"Lho, anda tahu tidak, kalau program KB ini program nasional?"
"Anda tahu pentingnya KB?"
"Kalau saja ada dokter Piktor di sini, habis kamu!"
Lah? Saya bengong dengan kata-kata mereka yang berapi-api itu. Saya seperti dikerubungi sosok-sosok ajaib yang asal main ancam dan mengintimidasi. Memangnya salah saya apa ya? Beberapa diantara kata-kata mereka tak sempat saya jawab satu persatu. Karena sambung-menyambung dan tidak menyisakan ruang untuk dijawab. Di hadapan saya sama sekali tak terlihat sosok profesional yang sedang berjuang untuk menolong nyawa manusia lain. Tidak tergambar sama sekali sosok orang-orang yang sedang memperjuangkan meningkatnya penggunaan kontrasepsi, orang-orang yang katanya rekan seprofesi yang harusnya saling menghormati.

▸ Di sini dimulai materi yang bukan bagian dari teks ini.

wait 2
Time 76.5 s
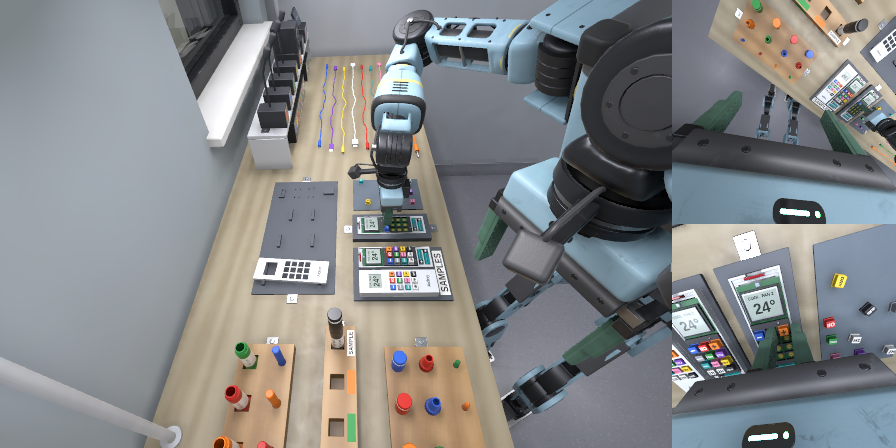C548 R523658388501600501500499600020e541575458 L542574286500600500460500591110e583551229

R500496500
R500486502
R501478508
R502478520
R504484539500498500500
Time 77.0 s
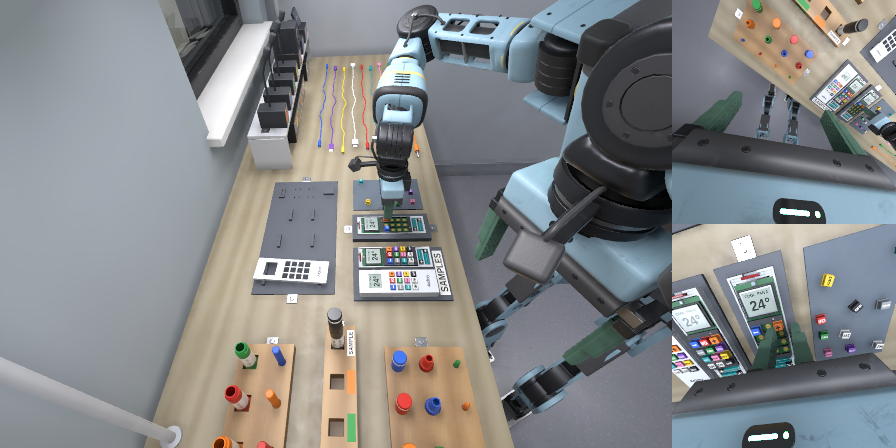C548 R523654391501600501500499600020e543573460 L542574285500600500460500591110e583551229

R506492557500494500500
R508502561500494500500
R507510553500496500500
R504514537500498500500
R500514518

Mereka menjelma menjadi sosok arogan yang sedang menyantap hidangan lezat di kandang mereka sendiri. Orang-orang congkak yang bahkan tidak menganalisa situasi. Saya tiba-tiba teringat dengan pengalaman-pengalaman lalu ketika merujuk pasien dan mendapat penyambutan serupa dengan sekarang ini di RS ini. Juga pengalaman teman-teman saya.
Biasanya jika diperlakukan seperti ini, teman-teman saya sesama bidan, sebagian besar dari kami hanya akan terdiam, dan membeku. Siapa yang tidak akan kehilangan suara dicerca sedemikian rupa dengan banyak kata yang menyudutkan?
Okey. Dengan suara bergetar menahan kesal, saya coba menjelaskan lagi situasinya.
"Pasien ini tidak pernah memeriksakan kehamilannya pada saya. Jadi saya tidak bertanggungjawab atas keputusannya. Dan kalaupun saya bidannya. Dan kita semua. Apapun pilihan pasein itu harus kita hormati. Kita tidak bisa memaksakan kehendak kita pada pasien, bukan?!"
Alamak. Statement saya semakin memanaskan suasana. Mereka ramai-ramai "menyerbu" saya.
"Oh. Berarti anda tidak mendukung program nasional!"
"Anda bidan tapi malah menyarankan pasien tidak KB. Bidan apa ini?"